2. Kennedy was determined to land Americans on the moon.

“That’s how we recall it, because of JFK’s blunt declarations to Congress and the public beginning in May 1961, yet Kennedy actively considered alternatives…. Kennedy even approached Soviet premier Nikita Khrushchev about ending the superpower space race and establishing a Soviet-American partnership for a moon landing. Khrushchev responded favorably, and JFK mentioned it in his fall 1963 speech to the United Nations. His order to NASA to ‘make it happen’ fell by the wayside in the next administration.”

3. Fifty years later, we know everything we’ll ever know about Kennedy’s assassination.

“Even a half-century later, we don’t have the complete story. This is because many government documents remain classified and hidden. Reputable groups and individuals have estimated that there are 1,171 unreleased CIA documents concerning Nov. 22, 1963. The Center for Effective Government has even claimed that there may be more than 1 million unseen CIA records related to Kennedy’s assassination. No one can close the book on this subject without examining them.

The Assassination Records Collection Act, signed by President George H.W. Bush in 1992, requires that all remaining documents about the Kennedy assassination be released by Oct. 26, 2017. The next president will rule on any requests from the CIA and other agencies that materials be withheld or redacted after 2017. Under the law, the president can do so only if there is ‘identifiable harm to military, defense, intelligence operations, or conduct of foreign relations, and the identifiable harm is of such gravity that it outweighs the public interest in disclosure.’ ”
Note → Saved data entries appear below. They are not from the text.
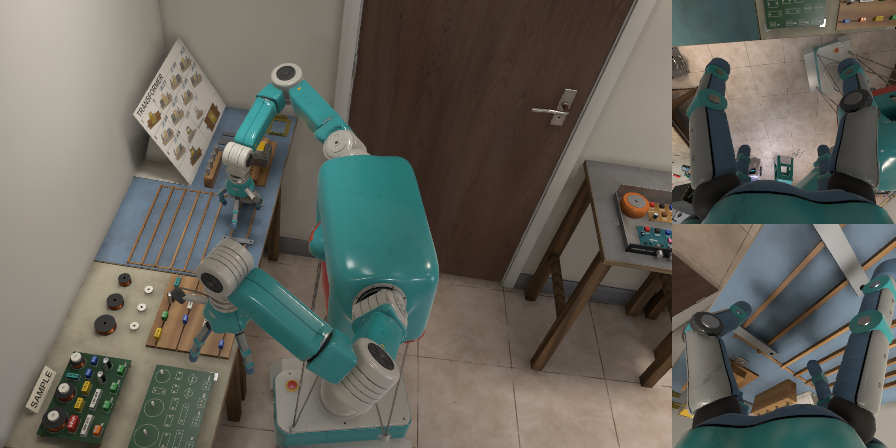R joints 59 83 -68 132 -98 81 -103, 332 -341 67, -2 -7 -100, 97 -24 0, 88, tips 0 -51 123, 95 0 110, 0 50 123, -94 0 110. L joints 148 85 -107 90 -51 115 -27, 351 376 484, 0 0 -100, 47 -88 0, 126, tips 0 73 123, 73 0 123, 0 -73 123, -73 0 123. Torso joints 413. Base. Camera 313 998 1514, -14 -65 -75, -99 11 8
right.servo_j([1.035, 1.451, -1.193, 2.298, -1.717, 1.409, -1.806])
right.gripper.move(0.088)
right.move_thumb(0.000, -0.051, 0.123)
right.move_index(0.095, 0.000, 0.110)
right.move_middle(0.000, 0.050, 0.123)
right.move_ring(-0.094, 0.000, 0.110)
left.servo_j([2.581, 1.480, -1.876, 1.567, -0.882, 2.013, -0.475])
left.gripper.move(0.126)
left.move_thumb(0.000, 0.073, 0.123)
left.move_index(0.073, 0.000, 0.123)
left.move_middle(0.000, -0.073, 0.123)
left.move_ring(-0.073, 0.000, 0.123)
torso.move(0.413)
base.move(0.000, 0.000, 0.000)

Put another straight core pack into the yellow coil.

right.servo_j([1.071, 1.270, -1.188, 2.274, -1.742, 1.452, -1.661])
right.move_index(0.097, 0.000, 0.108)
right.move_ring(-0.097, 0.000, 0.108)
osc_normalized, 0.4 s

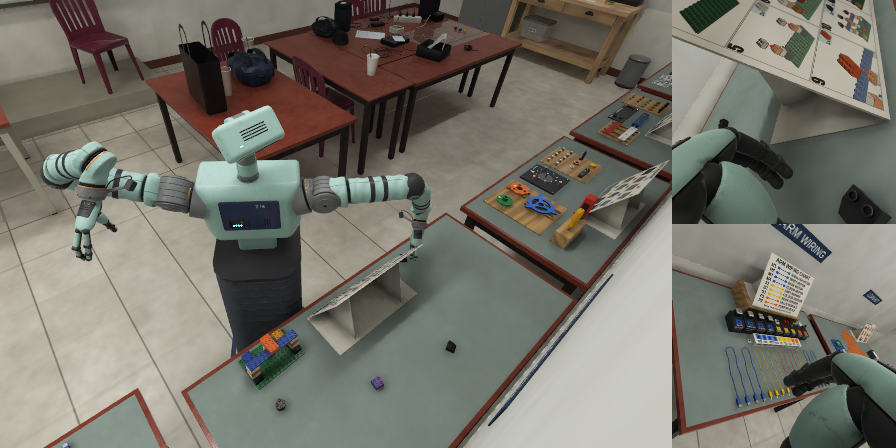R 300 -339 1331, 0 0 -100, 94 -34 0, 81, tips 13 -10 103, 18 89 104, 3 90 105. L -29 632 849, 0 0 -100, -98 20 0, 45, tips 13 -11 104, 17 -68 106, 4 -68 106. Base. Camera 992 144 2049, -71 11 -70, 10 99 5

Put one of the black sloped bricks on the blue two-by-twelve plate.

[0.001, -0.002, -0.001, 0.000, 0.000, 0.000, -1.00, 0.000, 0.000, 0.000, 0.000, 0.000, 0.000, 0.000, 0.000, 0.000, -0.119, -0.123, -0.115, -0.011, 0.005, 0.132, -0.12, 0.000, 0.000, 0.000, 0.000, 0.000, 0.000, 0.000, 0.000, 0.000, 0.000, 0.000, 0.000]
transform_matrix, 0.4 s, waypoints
When it comes to the many theories regarding Kennedy’s assassination, Sherlock Holmes words ring true: “Insensibly one begins to twist facts to suit theories, instead of theories to suit facts.” And facts themselves have become so malleable over the last 50 years that new theories are spawned (or spun) every year.

On Thursday, November 21, Reeves reports that the President and Mrs. Kennedy flew to Texas along with Vice President Johnson. “Kennedy wanted to look like the leader of a unified Democratic Party, particularly in Texas where he already had enough troubles. He called Kenny O’Donnell and told him his job that day was to make sure that Vice President Johnson and Senator Ralph Yarborough, political adversaries for decades, rode in the same car. ‘I don’t care if you have to throw Yarborough into the car with Lyndon, get him in there.’ ”
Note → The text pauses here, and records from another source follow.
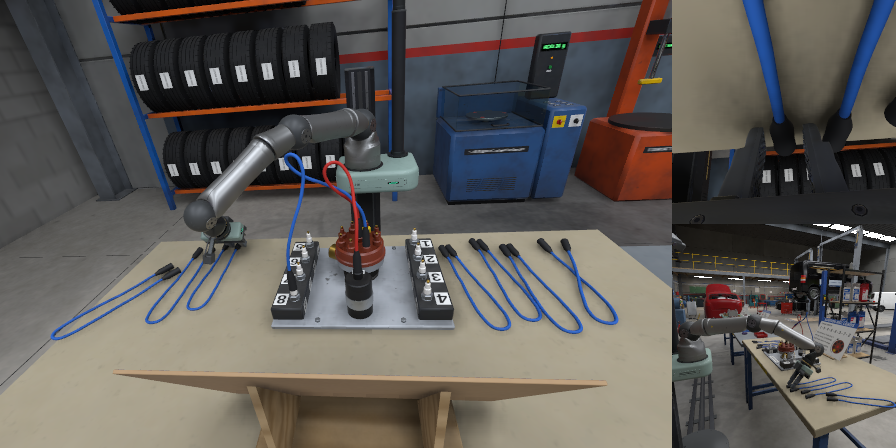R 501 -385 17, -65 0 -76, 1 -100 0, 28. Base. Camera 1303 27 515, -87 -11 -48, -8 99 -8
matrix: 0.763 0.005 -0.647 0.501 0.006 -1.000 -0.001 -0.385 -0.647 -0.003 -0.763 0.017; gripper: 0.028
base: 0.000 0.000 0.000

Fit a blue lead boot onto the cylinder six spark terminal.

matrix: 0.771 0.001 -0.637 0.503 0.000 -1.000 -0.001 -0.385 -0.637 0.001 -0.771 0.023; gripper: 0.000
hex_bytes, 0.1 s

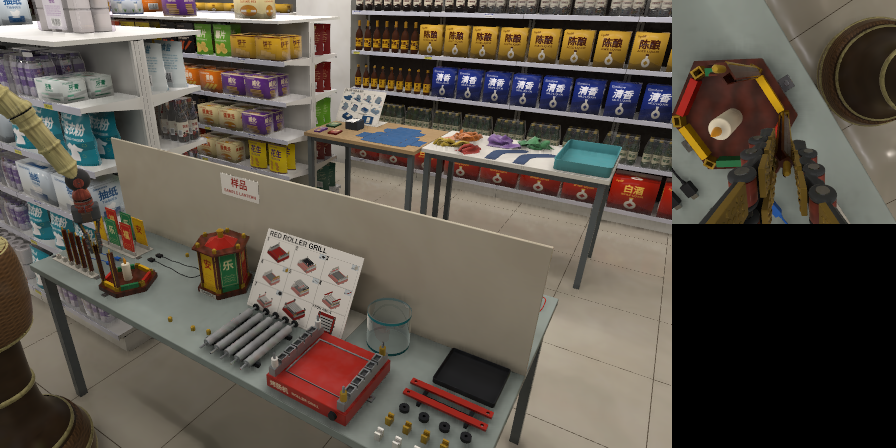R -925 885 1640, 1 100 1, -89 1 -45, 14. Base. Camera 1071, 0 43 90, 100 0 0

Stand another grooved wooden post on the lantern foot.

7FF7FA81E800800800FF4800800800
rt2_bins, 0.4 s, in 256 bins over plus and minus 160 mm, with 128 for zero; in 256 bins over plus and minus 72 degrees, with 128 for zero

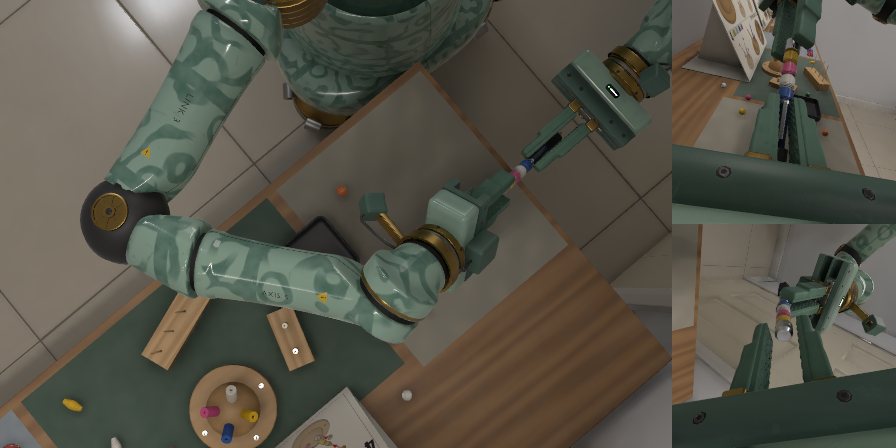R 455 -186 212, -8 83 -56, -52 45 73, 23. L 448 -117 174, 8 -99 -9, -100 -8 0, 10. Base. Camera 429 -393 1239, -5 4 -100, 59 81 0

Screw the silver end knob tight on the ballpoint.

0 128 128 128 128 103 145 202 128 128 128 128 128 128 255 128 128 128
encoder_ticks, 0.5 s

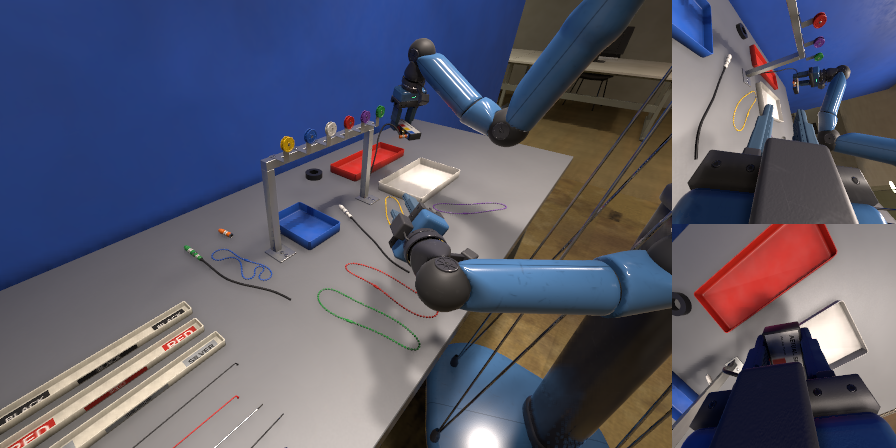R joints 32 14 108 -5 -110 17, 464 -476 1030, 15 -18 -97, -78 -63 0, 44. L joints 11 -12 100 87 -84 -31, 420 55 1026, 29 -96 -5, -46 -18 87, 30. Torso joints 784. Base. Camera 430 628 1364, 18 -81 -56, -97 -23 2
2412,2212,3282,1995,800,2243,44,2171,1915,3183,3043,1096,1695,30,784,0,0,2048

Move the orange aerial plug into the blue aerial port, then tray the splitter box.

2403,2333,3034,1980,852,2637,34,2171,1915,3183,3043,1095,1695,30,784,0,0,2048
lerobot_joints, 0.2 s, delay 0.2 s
Reading the Dallas Morning News, the President noticed a full-page ad paid by a group of right-wing businessmen “…asking the President twelve loaded questions including: ‘Why did you host, salute and entertain Tito – Moscow’s Trojan Horse…?’ and ‘Why has the Foreign Policy of the United States degenerated to the point that the CIA is arranging coups and having staunch Anti-Communist Allies of the U.S. bloodily exterminated?’
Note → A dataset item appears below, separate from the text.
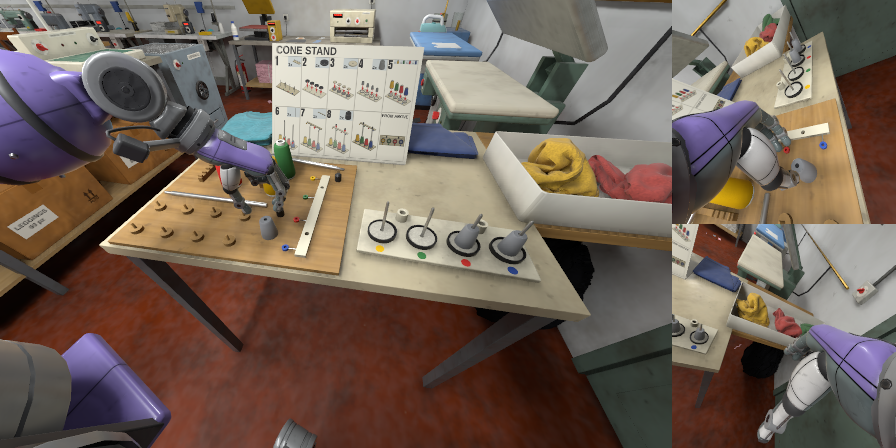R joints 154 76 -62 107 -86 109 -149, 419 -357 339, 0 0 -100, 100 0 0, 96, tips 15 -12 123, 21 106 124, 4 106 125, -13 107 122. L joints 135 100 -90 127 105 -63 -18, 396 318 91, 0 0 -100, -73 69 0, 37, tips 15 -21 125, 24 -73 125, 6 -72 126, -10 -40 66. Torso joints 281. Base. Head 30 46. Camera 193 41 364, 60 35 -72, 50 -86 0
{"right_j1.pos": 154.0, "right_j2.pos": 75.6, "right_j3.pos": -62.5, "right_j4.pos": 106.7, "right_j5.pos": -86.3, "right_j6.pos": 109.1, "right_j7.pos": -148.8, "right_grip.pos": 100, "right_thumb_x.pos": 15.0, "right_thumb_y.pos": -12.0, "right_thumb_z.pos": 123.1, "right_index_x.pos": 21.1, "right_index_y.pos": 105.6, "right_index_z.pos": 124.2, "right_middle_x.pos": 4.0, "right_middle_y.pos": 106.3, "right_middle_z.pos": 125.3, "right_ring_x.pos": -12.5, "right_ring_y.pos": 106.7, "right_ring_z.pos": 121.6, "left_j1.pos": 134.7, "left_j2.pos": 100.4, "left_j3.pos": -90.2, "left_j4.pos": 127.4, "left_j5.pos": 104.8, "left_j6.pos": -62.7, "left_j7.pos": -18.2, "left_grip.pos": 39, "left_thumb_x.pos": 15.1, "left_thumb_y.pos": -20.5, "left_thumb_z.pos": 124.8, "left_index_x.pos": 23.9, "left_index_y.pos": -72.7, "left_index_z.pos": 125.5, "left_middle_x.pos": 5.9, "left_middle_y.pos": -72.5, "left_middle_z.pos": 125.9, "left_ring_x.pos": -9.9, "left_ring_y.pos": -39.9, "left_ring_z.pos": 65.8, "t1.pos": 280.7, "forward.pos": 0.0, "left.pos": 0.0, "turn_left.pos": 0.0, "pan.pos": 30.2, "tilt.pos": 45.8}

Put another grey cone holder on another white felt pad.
” ‘We’re heading into nut country today,’ Kennedy said when he saw the ad. But the reception certainly seemed friendly when he looked out the [hotel] window again at the platform from which he would be speaking in a few minutes. ‘Look at that platform,’ he said to O’Donnell. ‘With all these buildings around it, the Secret Service couldn’t stop someone who really wanted to get you.”

On November 20 and 21, I was preparing for a much-dreaded Algebra test on Friday.